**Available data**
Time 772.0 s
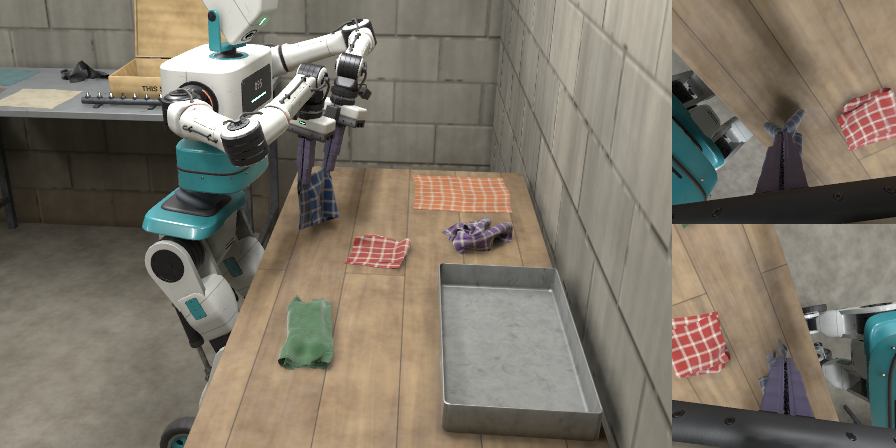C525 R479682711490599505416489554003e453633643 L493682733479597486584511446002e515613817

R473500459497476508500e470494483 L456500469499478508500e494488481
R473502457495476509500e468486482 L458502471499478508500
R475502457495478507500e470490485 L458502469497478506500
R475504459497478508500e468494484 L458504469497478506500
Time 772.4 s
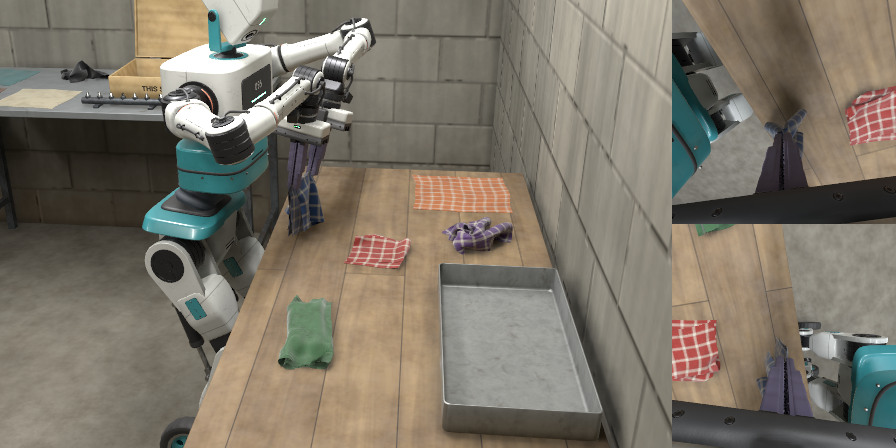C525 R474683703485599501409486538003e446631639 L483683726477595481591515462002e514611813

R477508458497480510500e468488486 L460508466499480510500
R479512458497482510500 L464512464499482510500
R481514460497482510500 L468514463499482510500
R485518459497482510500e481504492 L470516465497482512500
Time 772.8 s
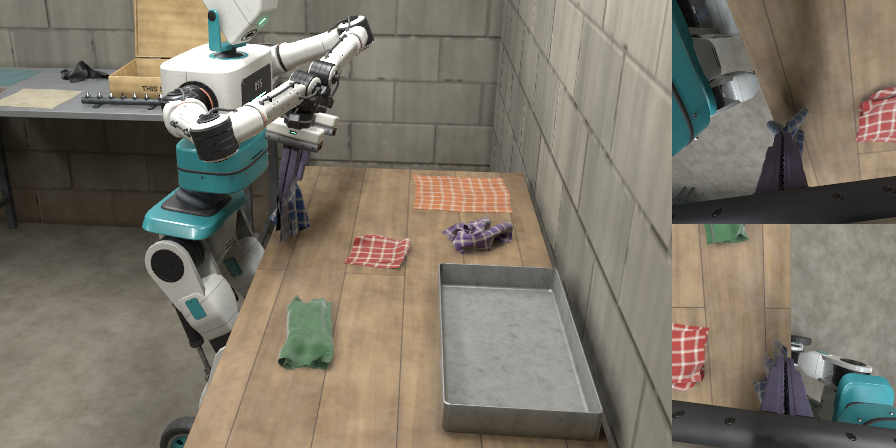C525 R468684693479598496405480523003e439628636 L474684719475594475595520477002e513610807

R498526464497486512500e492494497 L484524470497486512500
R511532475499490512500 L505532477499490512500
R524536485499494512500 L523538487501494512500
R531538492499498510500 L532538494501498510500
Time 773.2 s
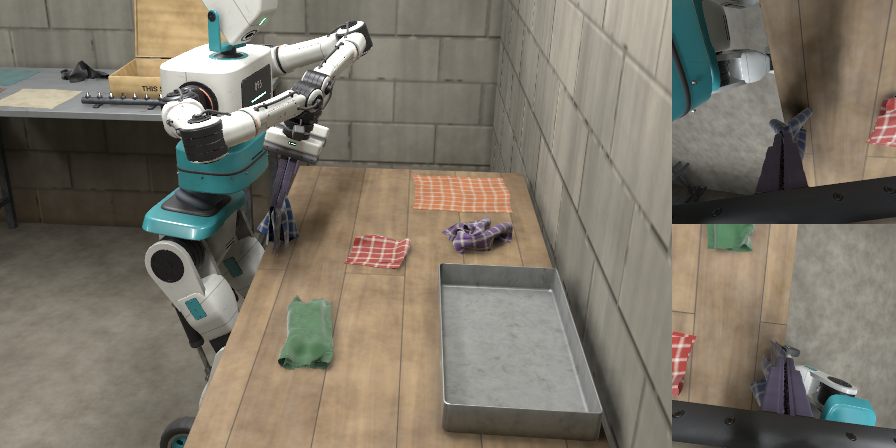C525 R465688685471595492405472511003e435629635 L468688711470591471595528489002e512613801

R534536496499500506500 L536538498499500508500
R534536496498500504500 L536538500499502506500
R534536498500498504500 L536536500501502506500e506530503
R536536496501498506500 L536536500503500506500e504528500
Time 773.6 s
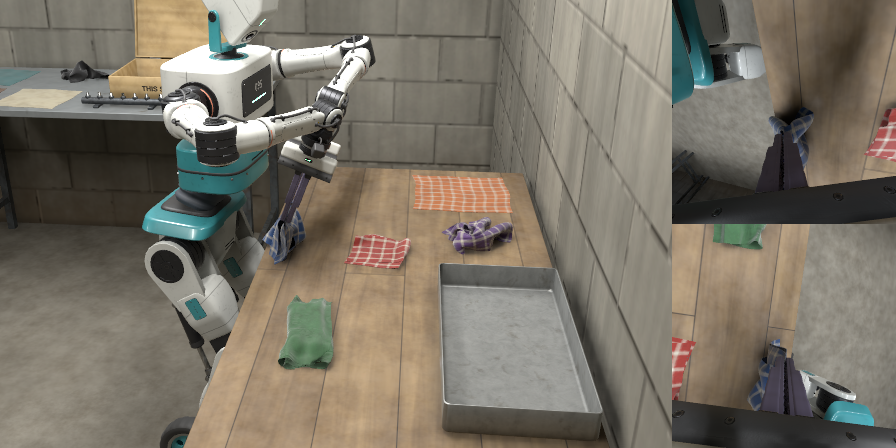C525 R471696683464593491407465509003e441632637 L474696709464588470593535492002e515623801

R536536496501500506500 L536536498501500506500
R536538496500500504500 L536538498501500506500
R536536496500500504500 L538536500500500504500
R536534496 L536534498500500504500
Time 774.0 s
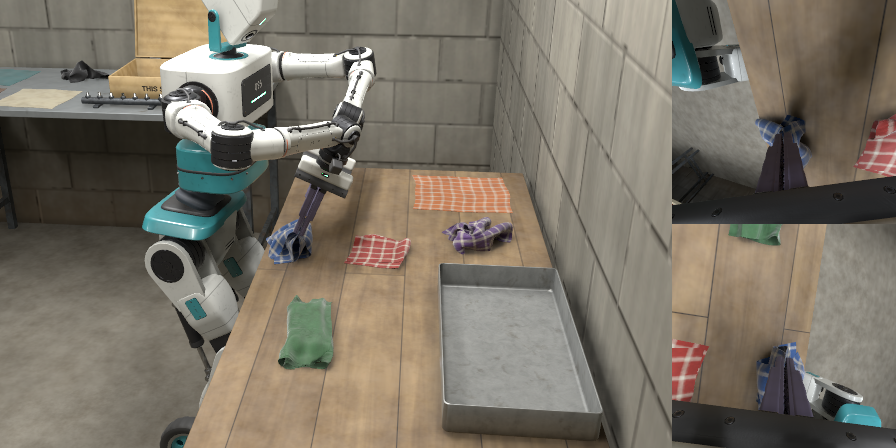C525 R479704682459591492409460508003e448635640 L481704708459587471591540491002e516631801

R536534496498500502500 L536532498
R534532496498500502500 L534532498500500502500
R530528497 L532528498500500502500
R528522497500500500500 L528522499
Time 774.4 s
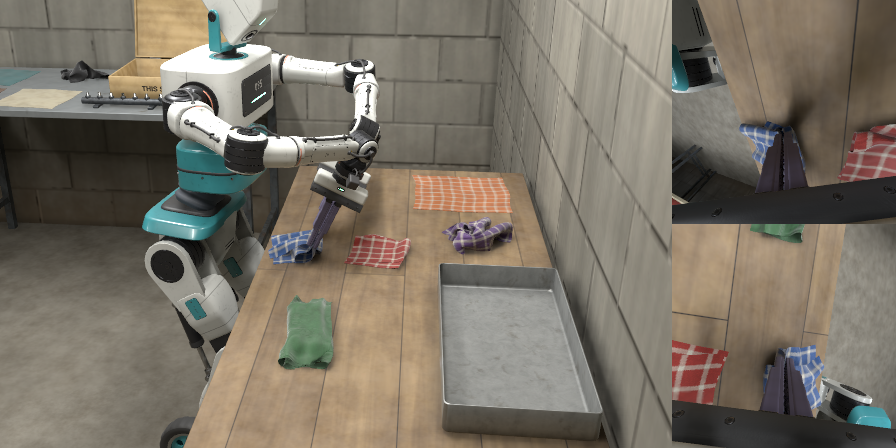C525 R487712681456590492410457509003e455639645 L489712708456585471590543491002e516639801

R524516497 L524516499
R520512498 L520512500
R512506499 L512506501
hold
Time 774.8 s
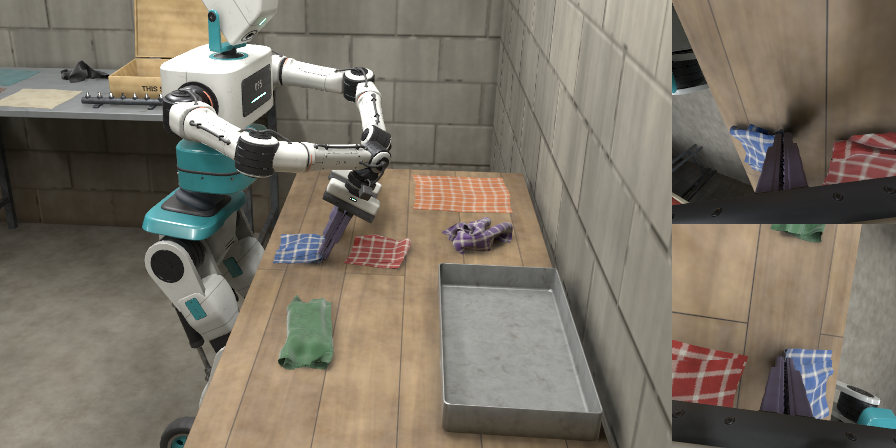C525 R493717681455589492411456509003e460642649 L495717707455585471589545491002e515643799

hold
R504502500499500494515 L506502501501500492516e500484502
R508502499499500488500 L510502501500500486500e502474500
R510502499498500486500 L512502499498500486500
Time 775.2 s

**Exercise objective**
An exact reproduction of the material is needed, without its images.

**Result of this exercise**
Time 772.0 s
C525 R479682711490599505416489554003e453633643 L493682733479597486584511446002e515613817

R473500459497476508500e470494483 L456500469499478508500e494488481
R473502457495476509500e468486482 L458502471499478508500
R475502457495478507500e470490485 L458502469497478506500
R475504459497478508500e468494484 L458504469497478506500
Time 772.4 s
C525 R474683703485599501409486538003e446631639 L483683726477595481591515462002e514611813

R477508458497480510500e468488486 L460508466499480510500
R479512458497482510500 L464512464499482510500
R481514460497482510500 L468514463499482510500
R485518459497482510500e481504492 L470516465497482512500
Time 772.8 s
C525 R468684693479598496405480523003e439628636 L474684719475594475595520477002e513610807

R498526464497486512500e492494497 L484524470497486512500
R511532475499490512500 L505532477499490512500
R524536485499494512500 L523538487501494512500
R531538492499498510500 L532538494501498510500
Time 773.2 s
C525 R465688685471595492405472511003e435629635 L468688711470591471595528489002e512613801

R534536496499500506500 L536538498499500508500
R534536496498500504500 L536538500499502506500
R534536498500498504500 L536536500501502506500e506530503
R536536496501498506500 L536536500503500506500e504528500
Time 773.6 s
C525 R471696683464593491407465509003e441632637 L474696709464588470593535492002e515623801

R536536496501500506500 L536536498501500506500
R536538496500500504500 L536538498501500506500
R536536496500500504500 L538536500500500504500
R536534496 L536534498500500504500
Time 774.0 s
C525 R479704682459591492409460508003e448635640 L481704708459587471591540491002e516631801

R536534496498500502500 L536532498
R534532496498500502500 L534532498500500502500
R530528497 L532528498500500502500
R528522497500500500500 L528522499
Time 774.4 s
C525 R487712681456590492410457509003e455639645 L489712708456585471590543491002e516639801

R524516497 L524516499
R520512498 L520512500
R512506499 L512506501
hold
Time 774.8 s
C525 R493717681455589492411456509003e460642649 L495717707455585471589545491002e515643799

hold
R504502500499500494515 L506502501501500492516e500484502
R508502499499500488500 L510502501500500486500e502474500
R510502499498500486500 L512502499498500486500
Time 775.2 s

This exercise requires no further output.